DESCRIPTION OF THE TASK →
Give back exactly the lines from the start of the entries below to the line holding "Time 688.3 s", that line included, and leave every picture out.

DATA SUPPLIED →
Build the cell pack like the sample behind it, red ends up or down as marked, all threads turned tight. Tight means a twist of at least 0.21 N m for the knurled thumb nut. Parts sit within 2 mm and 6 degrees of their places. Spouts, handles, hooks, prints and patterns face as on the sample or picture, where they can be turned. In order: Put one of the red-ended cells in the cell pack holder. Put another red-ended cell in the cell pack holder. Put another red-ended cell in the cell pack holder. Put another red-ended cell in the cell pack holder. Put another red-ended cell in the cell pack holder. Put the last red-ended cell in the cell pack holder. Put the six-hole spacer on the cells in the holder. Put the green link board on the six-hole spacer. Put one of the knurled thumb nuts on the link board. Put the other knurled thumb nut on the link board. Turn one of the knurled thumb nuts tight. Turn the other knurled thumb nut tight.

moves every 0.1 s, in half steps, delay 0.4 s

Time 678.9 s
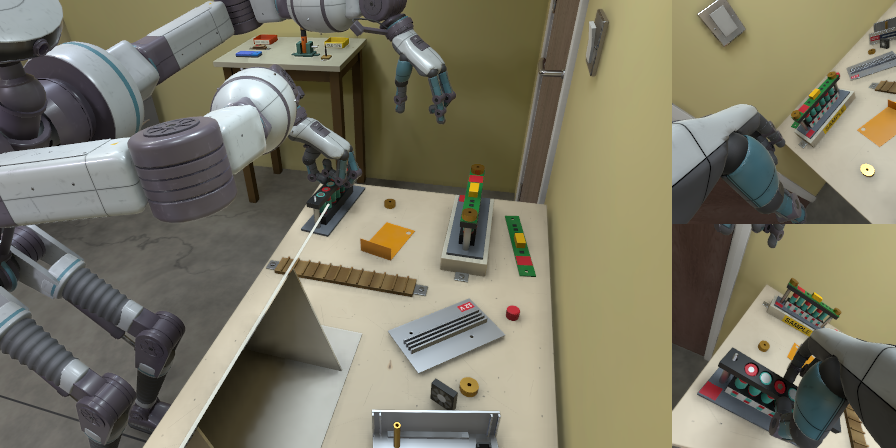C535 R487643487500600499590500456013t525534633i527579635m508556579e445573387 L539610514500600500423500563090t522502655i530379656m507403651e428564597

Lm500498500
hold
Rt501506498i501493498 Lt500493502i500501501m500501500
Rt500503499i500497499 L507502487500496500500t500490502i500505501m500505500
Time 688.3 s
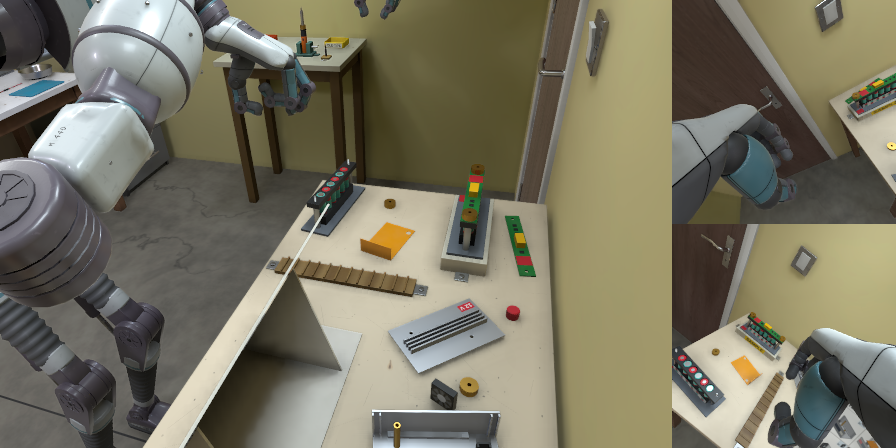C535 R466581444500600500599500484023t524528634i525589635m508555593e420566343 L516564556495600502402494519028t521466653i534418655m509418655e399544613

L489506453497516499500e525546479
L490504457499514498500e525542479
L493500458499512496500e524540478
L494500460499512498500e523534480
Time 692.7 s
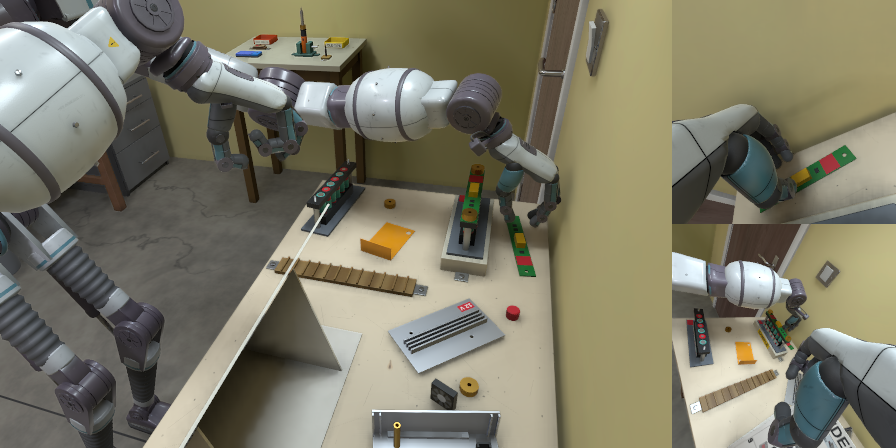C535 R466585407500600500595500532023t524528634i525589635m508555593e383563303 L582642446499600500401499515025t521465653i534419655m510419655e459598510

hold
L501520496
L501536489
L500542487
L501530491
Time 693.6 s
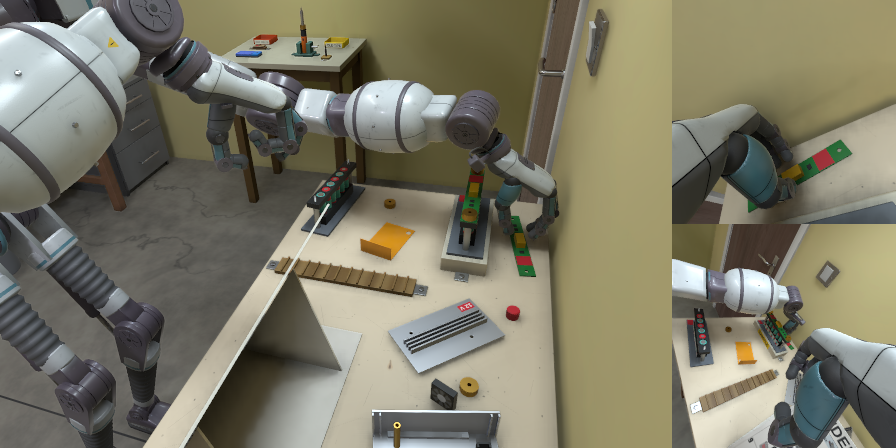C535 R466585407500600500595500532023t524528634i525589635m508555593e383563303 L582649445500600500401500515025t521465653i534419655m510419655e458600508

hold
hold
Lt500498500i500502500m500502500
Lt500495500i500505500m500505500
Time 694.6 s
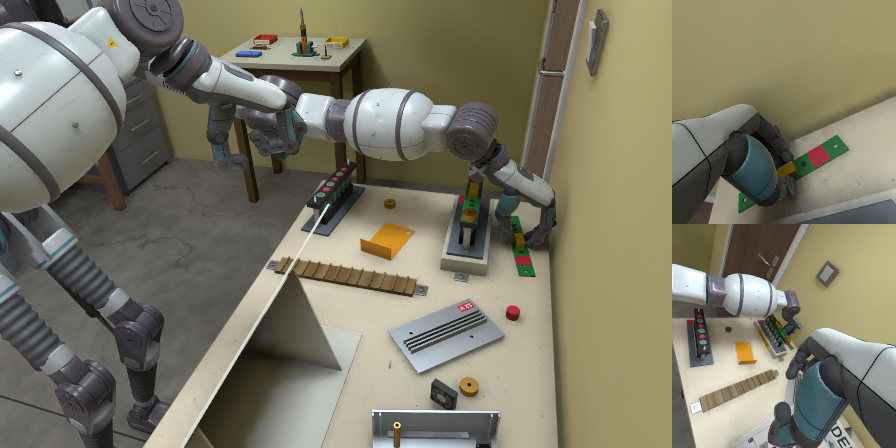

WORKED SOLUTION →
Build the cell pack like the sample behind it, red ends up or down as marked, all threads turned tight. Tight means a twist of at least 0.21 N m for the knurled thumb nut. Parts sit within 2 mm and 6 degrees of their places. Spouts, handles, hooks, prints and patterns face as on the sample or picture, where they can be turned. In order: Put one of the red-ended cells in the cell pack holder. Put another red-ended cell in the cell pack holder. Put another red-ended cell in the cell pack holder. Put another red-ended cell in the cell pack holder. Put another red-ended cell in the cell pack holder. Put the last red-ended cell in the cell pack holder. Put the six-hole spacer on the cells in the holder. Put the green link board on the six-hole spacer. Put one of the knurled thumb nuts on the link board. Put the other knurled thumb nut on the link board. Turn one of the knurled thumb nuts tight. Turn the other knurled thumb nut tight.

moves every 0.1 s, in half steps, delay 0.4 s

Time 678.9 s
C535 R487643487500600499590500456013t525534633i527579635m508556579e445573387 L539610514500600500423500563090t522502655i530379656m507403651e428564597

Lm500498500
hold
Rt501506498i501493498 Lt500493502i500501501m500501500
Rt500503499i500497499 L507502487500496500500t500490502i500505501m500505500
Time 688.3 s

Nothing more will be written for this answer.